Restraints on alienation
• A distinction must be drawn between an
absolute gift that is subject to a restraint, and a
determinable interest that automatically ends on
the happening of some event. The absolute gift,
which is subject to a condition subsequent, in
effect grants a complete interest, that is then
divested on the satisfaction of the condition. As
such, this type of condition subsequent is void
as a restraint on alienation. If, however, the
interest transferred in trust is determinable, the
interest is considered to have ended naturally on
the occurrence of the event:
Restraints on alienation
• For example, ‘to A on trust for B for life,
but if B ceases to use the property as a
hotel, then to C’ is considered to contain a
restraint on alienation. The life interest is
granted to B, but can be artificially cut
short by the event of B no longer using the
property as a hotel. Such a condition subsequent is a restraint on alienation.
Restraints on alienation
• However, if the trust was worded ‘to A on trust
for B for life until B ceases to use the property as
a hotel’, B’s life interest is always limited in time
to the event of the property no longer being used
as a hotel. If and when the property is no longer
used as a hotel B’s estate comes naturally to an
end. This disposition is not considered to be an
absolute gift with a limitation, as the interest
contains the limitation within itself. As such there
is no restraint on the interest granted
The rule against indestructible
trusts
• A trust instrument that seeks to prevent
the beneficiaries from eventually using and
exhausting the capital of the trust funds
will be void. Such a trust is objectionable
because it prevents the trust property from
being alienable: Re Cain [1950] VR 382 at
391. Such a trust also offends the rights of
beneficiaries under the rule in Saunders v
Vautier
The rule against perpetuities
• The purpose behind the rule is to place
time limits on the creation of interests in
property that prevent testators from being
able to forever control property from the
grave via the use of infinite successive
interests
• McCrimmon states at 130:
– While strong arguments can be made for the
abolition of the Rule, that fact remains that it is
part of our law and legal practitioners and law
students should have an understanding of its
application
The modern rule against
perpetuities
• An interest that is created to vest
some time in the future, must vest
within a life in being plus 21 years
from the date the instrument becomes
effective
The modern rule against
perpetuities
• Note that the rule is not concerned with how long an
interest will last. It is only concerned that the interest vest
within the perpetuity period.
• A ‘vested interest’ is an interest in property that has
taken effect in possession, or one that will take effect in
possession through the natural determination of prior
estates. To illustrate, consider a gift ‘to A on trust for B
for life, and then to C’. This disposition contains three
separate interests: the legal title of A as trustee, the
equitable life estate in B and the remainder to C. All of
these interests are considered to be vested. A’s interest
has taken effect in possession.
The modern rule against
perpetuities
• To contrast, consider a gift of property ‘to
A on trust for B for life, then to C if C
attains 21 years’. Unlike the previous
example, C’s interest will not automatically
come into possession on B’s death. C’s
interest is subject to a contingency, and is
referred to as a ‘contingent remainder.’ C’s
interest will only vest if C attains the age of
21.
The modern rule against
perpetuities
• The perpetuity period is equivalent to a life in
being plus an additional 21 years. The phrase a
‘life in being’ is usually a reference to the life of
someone mentioned expressly in the disposition.

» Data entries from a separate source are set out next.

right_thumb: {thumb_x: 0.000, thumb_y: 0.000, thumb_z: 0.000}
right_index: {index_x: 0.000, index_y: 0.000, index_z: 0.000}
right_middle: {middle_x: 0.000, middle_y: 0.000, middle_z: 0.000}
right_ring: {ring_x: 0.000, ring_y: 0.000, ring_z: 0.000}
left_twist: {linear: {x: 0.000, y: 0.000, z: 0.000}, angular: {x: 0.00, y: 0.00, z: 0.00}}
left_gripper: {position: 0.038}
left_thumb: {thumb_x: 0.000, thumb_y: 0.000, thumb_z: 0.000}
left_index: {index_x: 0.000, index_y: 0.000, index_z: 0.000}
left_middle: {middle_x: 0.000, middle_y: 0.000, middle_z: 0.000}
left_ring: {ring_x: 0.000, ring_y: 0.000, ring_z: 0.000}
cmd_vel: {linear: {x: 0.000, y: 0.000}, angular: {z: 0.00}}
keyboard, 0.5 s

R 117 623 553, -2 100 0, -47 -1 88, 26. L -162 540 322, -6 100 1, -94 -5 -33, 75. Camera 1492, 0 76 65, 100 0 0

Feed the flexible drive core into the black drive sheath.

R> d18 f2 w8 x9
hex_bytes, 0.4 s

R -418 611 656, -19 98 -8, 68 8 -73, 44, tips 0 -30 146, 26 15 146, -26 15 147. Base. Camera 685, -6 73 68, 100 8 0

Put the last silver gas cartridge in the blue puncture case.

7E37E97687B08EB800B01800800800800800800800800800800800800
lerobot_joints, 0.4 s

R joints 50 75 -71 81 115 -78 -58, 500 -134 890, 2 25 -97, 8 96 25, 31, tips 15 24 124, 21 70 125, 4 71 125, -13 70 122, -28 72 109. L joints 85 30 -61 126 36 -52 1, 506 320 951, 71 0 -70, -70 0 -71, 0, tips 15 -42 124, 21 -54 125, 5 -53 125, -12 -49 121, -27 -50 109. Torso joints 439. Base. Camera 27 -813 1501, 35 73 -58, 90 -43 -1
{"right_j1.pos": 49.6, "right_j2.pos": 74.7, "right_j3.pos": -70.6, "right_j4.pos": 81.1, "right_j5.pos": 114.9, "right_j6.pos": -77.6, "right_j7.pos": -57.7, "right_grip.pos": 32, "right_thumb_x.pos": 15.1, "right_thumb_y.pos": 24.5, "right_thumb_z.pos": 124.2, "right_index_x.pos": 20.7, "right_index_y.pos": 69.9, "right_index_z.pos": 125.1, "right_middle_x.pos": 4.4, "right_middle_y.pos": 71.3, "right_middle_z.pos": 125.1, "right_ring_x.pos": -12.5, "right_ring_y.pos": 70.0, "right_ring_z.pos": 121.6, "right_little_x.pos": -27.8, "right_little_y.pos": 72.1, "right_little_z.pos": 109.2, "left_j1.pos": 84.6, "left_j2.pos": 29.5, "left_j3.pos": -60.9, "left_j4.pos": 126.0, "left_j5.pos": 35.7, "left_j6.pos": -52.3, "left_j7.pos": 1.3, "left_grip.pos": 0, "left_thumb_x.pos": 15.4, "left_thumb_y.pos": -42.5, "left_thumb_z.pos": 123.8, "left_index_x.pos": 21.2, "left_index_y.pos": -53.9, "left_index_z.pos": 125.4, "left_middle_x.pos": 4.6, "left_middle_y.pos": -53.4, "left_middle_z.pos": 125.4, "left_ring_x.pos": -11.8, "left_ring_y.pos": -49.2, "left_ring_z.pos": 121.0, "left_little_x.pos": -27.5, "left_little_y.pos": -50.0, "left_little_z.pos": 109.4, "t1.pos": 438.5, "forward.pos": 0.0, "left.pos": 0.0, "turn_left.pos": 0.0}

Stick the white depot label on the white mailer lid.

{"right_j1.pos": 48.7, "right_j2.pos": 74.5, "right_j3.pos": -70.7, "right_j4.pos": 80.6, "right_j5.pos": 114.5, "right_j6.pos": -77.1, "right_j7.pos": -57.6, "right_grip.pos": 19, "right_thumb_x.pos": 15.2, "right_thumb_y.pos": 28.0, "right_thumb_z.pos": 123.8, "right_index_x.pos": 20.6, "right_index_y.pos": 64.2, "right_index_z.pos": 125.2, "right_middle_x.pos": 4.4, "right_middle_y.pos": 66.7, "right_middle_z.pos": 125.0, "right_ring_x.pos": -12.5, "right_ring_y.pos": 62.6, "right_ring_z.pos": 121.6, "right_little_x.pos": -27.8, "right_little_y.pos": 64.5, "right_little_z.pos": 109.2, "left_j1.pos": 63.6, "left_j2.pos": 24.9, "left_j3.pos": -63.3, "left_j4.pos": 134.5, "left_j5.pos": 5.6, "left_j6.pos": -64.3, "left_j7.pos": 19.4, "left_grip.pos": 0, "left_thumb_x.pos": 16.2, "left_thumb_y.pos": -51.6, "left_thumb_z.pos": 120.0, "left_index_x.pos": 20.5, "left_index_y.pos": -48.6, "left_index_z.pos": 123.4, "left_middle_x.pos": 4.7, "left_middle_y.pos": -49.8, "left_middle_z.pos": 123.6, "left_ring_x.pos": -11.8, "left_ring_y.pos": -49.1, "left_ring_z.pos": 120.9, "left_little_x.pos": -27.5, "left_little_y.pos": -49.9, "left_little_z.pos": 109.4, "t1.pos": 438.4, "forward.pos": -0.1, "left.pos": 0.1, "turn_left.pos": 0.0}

The life in being must be human and the person
must be alive at the date of the creation of the
interest:
• For example, in a gift to ‘B for life and then to
any children of B who attain 18 years’ the life in
being is taken to be B. The contingent interests
of the unborn children must vest within 21 years
after the death of B.
The modern rule against
perpetuities
• More than one person can be employed in
a disposition as ‘lives in being’. When a
class is used the 21 years runs from the
death of the last survivor in the class.
Classes will only be valid if the class is not
capable of increasing in number when the
instrument takes effect. Moreover, the
class must be capable of ascertainment at
the date the instrument comes into effect.
The modern rule against
perpetuities
• A popular example of this principle is the
‘royal lives’ clause where the lives in being
are defined to be the descendants of a
particular member of the royal family. For
example, in Clay v Karlson (1998) 19
WAR 287, the life in being was defined to
be the last living survivor of King George
V.
The modern rule against
perpetuities
• If the life in being is an unborn child (en
ventre sa mere — ‘in the belly of the
mother’) the length of gestation is added to
the perpetuity period.
• People are presumed to be able to
reproduce no matter what age they are!!!!!
SOME STEPS
1. Is this a perpetuity problem? IE is there a
contingent remainder
2. When is the interest created? (death?
Inter vivos)
3. Who is the life in being? (living person or
closed class of living persons)
4. Is there any possibility that it will vest
outside the period of LIB + 21 years
5. Is there some mitigating rule or statute
(will talk about later)
DRAW IT ON A DIAGRAM!!!!
The modern rule against
perpetuities: EXAMPLES
• An inter vivos gift ‘to A on trust for B for life, and
then to any of B’s children that marry’. In this
disposition the life in being is taken to be B. If B
is alive at the time of the creation of the trust, the
gift is to the children is void. B’s interest is
vested but the children’s interest is contingent on
them marrying. B may have children after the
trust is created and those children might marry
more than 21 years after B’s death
B is life in Being
B’s children can marry more than
21 years after his death
To A on trust B for life, then to any of B’s children that marry
The modern rule against
perpetuities
• A gift of a gravel pit on trust to A to use
until the pit is exhausted, and then to be
sold and divided equally among the
testator’s living issue. Assume that the pit
is actually exhausted after six years. This
gift will still be void because at the date the
gift becomes effective it may take longer
than a life in being and 21 years for the pit
to be exhausted. This is known as an
example of the magic gravel pit
A is life in being
At the time the gift vests, no one knows if the gravel pit
will ever be exhausted.. Doesn’t matter if it is in fact
exhausted before perp pd POSSIBILITY = VOID
gravel pit on trust to A to use until the pit is exhausted, and then to be sold and
divided equally among the testator’s living issue
The modern rule against perpetuities
• A testamentary gift ‘to A, my wife, for life, then to
A’s children for life, then for such of any children of
my brother and sister who attain 21’. In this
example, the wife is treated as the life in being.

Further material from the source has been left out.